There are always different reasons why the yield curve is inverted and while the Fed is a player in this, they don’t necessarily control the bond market. However regardless of the reason , so far the yield curve inversion always has predicted a recession so far.

+1

 

The inverted yield curve strangles credit creation. That's what slows the economy. It hardly matters WHY or that it's the Fed who is manipulating it - it slows credit extension and the flow of dollars through the economy leading to economic slowdowns. It's probably not just a predictor of recessions - it's probably partly causal to them which is why it has a 100% track record of success. 

Edited by TwoCitiesCapital
Posted

How much of the disinflation and better-than-expected economic data can be attributed to falling energy prices? Early in 2022 the energy crisis was the talk of the town and was projected to plunge Europe into a deep recession and exacerbate the cost of living crisis. That doesn't seem to have materialised.
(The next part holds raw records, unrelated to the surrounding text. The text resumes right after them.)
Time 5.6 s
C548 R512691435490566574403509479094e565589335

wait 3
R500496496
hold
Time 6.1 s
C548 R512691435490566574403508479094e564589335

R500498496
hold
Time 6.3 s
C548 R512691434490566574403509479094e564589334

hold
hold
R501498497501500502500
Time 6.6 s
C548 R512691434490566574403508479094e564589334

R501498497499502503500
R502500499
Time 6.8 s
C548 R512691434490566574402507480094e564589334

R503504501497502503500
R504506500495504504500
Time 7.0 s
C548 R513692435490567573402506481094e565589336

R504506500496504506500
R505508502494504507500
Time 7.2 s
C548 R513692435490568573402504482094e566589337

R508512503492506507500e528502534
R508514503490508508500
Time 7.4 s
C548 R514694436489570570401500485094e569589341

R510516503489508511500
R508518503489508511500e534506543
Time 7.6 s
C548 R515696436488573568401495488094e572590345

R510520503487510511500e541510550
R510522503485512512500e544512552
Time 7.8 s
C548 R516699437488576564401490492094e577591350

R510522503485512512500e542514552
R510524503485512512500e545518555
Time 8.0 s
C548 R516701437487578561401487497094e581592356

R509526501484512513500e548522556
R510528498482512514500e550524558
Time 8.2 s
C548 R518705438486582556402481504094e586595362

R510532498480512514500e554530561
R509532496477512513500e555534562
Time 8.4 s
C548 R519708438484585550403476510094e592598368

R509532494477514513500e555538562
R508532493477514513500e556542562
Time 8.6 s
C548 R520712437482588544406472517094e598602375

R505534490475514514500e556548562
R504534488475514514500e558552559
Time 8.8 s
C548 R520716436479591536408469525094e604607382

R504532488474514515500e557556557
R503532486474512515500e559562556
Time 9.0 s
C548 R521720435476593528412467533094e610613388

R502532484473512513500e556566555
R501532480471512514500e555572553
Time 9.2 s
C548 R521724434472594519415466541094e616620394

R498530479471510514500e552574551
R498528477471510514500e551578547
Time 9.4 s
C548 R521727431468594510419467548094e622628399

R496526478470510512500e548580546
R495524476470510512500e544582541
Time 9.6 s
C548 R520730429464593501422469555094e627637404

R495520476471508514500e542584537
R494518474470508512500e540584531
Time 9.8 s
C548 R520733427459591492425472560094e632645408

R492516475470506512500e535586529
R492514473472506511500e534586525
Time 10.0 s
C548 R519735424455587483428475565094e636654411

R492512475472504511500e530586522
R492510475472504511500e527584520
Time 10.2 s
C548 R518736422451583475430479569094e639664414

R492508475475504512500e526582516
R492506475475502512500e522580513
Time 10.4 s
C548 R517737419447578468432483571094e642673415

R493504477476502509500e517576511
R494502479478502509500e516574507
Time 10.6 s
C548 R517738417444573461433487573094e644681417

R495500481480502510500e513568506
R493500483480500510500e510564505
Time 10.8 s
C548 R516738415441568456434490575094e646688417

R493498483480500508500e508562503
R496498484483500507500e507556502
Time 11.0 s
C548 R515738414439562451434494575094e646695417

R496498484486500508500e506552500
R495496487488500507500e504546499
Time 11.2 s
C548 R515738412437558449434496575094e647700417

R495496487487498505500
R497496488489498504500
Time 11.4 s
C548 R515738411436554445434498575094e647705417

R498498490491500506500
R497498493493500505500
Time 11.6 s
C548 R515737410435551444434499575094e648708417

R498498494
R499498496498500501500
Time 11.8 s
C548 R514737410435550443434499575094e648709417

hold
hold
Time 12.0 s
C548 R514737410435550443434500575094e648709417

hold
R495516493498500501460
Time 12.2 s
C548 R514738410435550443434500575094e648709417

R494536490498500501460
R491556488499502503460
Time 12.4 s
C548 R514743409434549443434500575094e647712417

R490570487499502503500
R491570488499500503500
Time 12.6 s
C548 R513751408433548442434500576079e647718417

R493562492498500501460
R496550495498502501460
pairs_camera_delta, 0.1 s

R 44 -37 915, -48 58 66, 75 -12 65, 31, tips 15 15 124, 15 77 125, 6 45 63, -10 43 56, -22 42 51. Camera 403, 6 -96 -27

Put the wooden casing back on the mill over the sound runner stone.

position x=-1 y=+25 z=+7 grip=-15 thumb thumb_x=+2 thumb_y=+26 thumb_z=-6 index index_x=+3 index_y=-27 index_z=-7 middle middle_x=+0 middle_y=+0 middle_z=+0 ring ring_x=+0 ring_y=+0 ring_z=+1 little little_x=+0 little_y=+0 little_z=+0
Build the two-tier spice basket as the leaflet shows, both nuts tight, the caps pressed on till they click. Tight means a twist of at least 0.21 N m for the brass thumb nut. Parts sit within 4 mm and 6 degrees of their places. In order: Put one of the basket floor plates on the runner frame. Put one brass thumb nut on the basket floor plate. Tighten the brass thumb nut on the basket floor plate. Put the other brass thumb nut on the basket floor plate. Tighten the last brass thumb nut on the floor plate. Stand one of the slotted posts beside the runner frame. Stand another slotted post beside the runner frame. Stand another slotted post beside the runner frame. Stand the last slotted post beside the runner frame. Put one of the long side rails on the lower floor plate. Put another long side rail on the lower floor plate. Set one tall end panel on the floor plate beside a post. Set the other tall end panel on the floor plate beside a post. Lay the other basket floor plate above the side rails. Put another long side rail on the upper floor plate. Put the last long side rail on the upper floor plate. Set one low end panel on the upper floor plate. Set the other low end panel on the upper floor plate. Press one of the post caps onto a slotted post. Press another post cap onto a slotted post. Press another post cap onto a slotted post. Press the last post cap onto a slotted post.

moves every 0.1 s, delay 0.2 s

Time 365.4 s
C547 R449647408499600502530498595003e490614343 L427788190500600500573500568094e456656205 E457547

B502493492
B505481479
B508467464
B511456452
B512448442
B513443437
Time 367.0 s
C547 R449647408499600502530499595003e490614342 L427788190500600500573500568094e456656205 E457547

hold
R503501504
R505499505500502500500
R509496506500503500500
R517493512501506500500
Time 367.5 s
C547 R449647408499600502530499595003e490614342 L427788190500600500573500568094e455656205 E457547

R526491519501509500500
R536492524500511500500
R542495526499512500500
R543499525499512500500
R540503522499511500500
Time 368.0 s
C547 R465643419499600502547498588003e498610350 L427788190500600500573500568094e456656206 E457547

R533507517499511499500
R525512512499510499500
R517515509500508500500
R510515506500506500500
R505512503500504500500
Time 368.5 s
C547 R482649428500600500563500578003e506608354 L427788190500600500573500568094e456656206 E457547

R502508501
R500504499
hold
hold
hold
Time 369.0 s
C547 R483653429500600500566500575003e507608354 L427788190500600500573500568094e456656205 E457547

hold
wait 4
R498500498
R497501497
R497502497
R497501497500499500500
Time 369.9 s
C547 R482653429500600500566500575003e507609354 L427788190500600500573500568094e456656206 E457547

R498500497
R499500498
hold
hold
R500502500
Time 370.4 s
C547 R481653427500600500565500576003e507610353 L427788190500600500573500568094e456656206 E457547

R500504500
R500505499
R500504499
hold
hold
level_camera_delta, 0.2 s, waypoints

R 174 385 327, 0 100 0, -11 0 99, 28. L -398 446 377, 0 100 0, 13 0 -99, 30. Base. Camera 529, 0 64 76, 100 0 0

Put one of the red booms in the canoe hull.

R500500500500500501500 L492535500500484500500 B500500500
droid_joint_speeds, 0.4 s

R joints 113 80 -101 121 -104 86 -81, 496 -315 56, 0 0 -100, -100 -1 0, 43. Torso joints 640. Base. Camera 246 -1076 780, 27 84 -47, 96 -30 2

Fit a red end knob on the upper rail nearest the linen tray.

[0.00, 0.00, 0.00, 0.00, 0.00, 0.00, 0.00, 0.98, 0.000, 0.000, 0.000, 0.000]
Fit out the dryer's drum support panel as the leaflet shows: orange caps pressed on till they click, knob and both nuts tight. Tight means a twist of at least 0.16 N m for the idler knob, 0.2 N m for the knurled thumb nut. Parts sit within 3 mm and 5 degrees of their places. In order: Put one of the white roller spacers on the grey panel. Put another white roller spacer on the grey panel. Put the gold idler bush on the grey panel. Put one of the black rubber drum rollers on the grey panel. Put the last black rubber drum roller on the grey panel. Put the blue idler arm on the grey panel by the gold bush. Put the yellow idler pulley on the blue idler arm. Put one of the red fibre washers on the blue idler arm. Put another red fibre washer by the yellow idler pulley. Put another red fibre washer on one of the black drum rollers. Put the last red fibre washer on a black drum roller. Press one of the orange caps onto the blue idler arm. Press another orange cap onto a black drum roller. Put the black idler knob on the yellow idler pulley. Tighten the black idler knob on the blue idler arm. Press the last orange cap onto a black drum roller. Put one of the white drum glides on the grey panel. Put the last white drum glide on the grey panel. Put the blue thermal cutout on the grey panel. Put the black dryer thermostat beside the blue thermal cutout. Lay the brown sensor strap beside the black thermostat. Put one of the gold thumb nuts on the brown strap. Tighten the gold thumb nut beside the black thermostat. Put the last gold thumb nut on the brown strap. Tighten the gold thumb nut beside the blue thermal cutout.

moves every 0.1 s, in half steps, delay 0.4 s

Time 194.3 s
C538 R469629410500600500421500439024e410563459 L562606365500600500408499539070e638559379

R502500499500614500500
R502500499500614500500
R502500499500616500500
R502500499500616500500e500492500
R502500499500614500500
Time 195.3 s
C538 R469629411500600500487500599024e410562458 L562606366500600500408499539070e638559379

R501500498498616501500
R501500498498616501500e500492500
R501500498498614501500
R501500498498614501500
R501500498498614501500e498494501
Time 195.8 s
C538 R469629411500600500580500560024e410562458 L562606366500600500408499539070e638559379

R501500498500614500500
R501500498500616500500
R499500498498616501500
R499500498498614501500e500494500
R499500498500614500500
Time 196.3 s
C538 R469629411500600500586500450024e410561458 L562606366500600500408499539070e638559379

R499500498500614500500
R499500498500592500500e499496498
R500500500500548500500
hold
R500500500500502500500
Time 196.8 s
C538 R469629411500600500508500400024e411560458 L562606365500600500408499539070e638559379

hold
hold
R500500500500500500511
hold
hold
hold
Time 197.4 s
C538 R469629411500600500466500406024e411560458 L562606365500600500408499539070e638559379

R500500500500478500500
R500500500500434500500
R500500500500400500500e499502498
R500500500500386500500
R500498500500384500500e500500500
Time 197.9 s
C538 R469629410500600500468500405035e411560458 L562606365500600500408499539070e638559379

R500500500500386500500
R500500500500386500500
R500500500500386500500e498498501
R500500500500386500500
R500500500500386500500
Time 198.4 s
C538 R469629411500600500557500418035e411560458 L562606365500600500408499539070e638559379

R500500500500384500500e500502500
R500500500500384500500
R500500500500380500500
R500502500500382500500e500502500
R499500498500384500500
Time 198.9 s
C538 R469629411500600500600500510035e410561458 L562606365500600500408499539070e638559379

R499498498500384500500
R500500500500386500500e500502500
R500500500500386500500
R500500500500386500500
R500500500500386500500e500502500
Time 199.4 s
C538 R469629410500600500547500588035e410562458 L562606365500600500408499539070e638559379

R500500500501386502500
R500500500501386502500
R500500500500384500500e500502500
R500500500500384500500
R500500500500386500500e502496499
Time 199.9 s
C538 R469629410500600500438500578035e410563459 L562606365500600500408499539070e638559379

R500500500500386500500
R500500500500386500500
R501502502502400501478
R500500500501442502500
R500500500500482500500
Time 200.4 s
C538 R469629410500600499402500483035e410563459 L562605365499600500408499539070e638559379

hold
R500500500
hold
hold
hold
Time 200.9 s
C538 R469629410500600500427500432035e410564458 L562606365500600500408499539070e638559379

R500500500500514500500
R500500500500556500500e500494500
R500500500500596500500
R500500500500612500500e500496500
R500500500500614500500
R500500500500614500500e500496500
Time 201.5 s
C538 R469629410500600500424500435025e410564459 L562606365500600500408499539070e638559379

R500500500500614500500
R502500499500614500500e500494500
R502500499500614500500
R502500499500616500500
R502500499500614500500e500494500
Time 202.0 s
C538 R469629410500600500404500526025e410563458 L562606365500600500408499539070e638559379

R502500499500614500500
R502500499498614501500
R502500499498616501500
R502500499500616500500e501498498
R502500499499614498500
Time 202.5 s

But with zero COVID ending and US running out of strategic reserves to drain a soft landing could sow the seeds for its destruction by pushing energy prices to uncomfortably high levels. 

Posted
2 hours ago, mattee2264 said:

But with zero COVID ending and US running out of strategic reserves to drain a soft landing could sow the seeds for its destruction by pushing energy prices to uncomfortably high levels. 

 

Sure taking oil for granted at these levels feels kind of foolhardy...............before Russia drops the 'big one' when its finally finally out of military options in the Ukraine/NATO war......why wouldn't it play havoc with global oil markets by turning off the pumps for a little while and see how the world likes oil at  $140.......it is the worlds 2nd/3rd largest oil producer.........yeah it would suck for their economy and they like those petro-dollars......but at the end of the day its 'war time' in Russia and sacrifice is part of war!

 

Its an unlikely move.......but I wouldn't put the probability of it happening in the outlandish camp.......it represents a genuine escalation path for them to attempt to break Western solidarity with Ukraine.

Posted
8 hours ago, Gregmal said:

Why is it that in the finance world, the word recession is like the ultimate punchline/gotcha/drop your jaw and say oh no! situation? Haven’t we lived through tons of them? I’m personally just kind of in the camp that recessions are part or life and subsequently investing and that great companies at good enough prices tend to come out stronger through each cycle. 

 

+1!  That's the right attitude...I'm just saying a recession is coming.  Investors should maintain a strong balance sheet and live within their means whether there is a recession or not...just means being even a bit more careful if there is one.  Cheers!